Friday, January 1, 2010

AIG's Reserves

"An independent analysis of whether the insurance industry has been setting aside enough money to pay its claims estimates that the [AIG] has a shortfall of $11.9 billion in its property and casualty [P&C] business. The conclusion is at odds with the often-repated refrain that AIG's troubles can all be traced to its derivatives portfoliom and that its insurance operations are sound. ... In a report distributed to clients on Monday, the investment research firm Sanford C. Bernstein pointed to a big shortfall in AIG's [P&C] insurance business--which has been renamed Chartis and is intended to be the future core of the company's operations. ... Todd R. Bault ... said the inadequacy of AIG's reserves had grown in recent years--'nearly the opposite behavior that we would expect,' since the claims-paying reserves of other insurance companies had been growing. ... Bault saaid inadequate reserves could prompt regulators to penalize AIG, or customers to flee. Once he had excluded AIG from his industrywide data, he wrote, all other companies appeared to have more than enough reserves", Mary Walsh at the NYT, 1 December 2009, link: http://www.nytimes.com/2009/12/01/business/01aig.html.

If Bault is right, where was PriceWaterhouseCoopers or the NY State Insurance Commission in recent years? See my 8 October 2008 post: http://skepticaltexascpa.blogspot.com/2008/10/yves-smith-on-aig.html.

4 comments:

Anonymous said...

Are you suggesting AIG is "smoke and mirrors"? Propped up by accounting tricks...

And their auditor is not looking very closely?

Wasn't the recent article [link] in the Washington Post about the trouble that Joe Cassano of AIG had verifying the accounting for the swaps portfolio so the auditors would sign off?

That Washington Post article seems very odd... who leaked those emails? And why those particular ones which seems to push all the blame on Cassano?

Where is everyone on this story? It's the biggest theft of government resources since Teapot Dome...

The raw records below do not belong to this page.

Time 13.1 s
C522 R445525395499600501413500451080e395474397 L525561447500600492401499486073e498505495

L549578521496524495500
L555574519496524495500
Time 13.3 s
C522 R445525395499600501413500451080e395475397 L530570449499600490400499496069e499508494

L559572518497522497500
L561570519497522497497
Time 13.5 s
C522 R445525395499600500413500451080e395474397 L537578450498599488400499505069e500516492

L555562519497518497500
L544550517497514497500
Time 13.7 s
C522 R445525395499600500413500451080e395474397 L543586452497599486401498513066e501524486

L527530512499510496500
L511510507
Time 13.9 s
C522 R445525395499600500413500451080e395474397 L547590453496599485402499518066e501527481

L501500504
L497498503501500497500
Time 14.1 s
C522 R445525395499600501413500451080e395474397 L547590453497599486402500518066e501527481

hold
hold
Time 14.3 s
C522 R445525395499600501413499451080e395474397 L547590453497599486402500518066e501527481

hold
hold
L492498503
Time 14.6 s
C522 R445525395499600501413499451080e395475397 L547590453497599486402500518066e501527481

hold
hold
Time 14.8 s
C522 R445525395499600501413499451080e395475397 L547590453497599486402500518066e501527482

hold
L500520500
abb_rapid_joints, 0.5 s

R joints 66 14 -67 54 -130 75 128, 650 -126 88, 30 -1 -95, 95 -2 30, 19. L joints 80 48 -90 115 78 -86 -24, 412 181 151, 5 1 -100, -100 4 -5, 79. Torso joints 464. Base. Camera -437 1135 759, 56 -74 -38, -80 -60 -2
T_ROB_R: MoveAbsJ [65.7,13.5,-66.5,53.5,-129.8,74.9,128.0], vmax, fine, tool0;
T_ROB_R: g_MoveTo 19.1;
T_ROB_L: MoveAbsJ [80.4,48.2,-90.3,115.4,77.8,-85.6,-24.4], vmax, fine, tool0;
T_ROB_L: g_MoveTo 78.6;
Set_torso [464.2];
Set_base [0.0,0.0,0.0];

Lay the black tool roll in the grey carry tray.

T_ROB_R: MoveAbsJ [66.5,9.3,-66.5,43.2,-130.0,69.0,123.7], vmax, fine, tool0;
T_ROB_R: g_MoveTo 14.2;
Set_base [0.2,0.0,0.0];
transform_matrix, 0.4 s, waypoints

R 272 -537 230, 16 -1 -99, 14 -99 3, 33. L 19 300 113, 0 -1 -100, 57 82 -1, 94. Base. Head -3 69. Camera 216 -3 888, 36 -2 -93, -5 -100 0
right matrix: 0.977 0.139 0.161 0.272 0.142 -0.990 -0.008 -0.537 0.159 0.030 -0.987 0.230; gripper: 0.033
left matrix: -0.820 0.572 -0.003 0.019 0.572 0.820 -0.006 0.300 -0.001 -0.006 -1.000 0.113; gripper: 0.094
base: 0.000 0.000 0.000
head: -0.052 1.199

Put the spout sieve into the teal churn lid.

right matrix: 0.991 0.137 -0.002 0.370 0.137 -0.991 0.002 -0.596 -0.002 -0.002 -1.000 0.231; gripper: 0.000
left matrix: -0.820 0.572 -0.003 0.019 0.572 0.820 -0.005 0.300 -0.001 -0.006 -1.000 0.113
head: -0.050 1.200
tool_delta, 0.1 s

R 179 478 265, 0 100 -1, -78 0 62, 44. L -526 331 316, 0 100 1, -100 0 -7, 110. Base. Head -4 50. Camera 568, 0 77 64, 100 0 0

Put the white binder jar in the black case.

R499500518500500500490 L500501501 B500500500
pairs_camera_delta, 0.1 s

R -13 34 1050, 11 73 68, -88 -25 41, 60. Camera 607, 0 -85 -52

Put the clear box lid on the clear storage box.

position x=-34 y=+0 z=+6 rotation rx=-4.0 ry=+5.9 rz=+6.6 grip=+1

Independent Accountant said...

Anonymous:
I'll read the Washington Post article and tell you what I think. I have believed AIG's accounting was "smoke and mirrors" for almost two years and have posted on same. You may look under the AIG tab to find my comments. I go further, PWC knew or should have known AIG's accounting was fictitious. PWC "audited" AIG's counterparty the Vampire Squid (VS). PWC should have known CDSs were a zero-sum game and that whatever AIG gained from a CDS, VS lost and vice versa.
Either PWC is a totally incompetant CPA firm, or it was "wilfully blind" to the obvious. You decide. But PWC is a Big 87654 firm. So?

IA

Independent Accountant said...

Anonymous:
I read the WaPo article. I see it as a pro-DOJ piece of junk. Cassano was likely a fool who believed his mathematical models. I have posted many times on the misuse of mathematics in finance. PWC's "professional" behavior was appalling. The "material weakness" it found was nonsense. PWC "lacked adequate insight" into the economics of Cassano's business. Unless PWC understood it all too well, having had it explained to them by Vampire Squid's (VS) executives and PWC acted under VS's orders at all times. I have a post on PWC's actions too.
The SDNY US attorney's office has a problem in prosecuting Cassano: it can't without bringing VS in. If Cassano's lawyers are smart, they should tell Preet Bharara and his clown circus, they will use a "doomsday defense" and the Feds can't stop it any more than Mike Nifong could prosecute the Duke Three. The blogosphere will "out" VS. The Feds will have difficulty in even making motions in limine in advance of trial as any action the Feds take will be public. The Feds want to bludgeon Cassano into copping a plea. He should hang tough. After all, wasn't it the VS that talked about a 25-sigma event?

IA

Independent Accountant said...

Anonymous:
See for example my 20 February 2008 and 13 May 2009 posts under the AIG tag.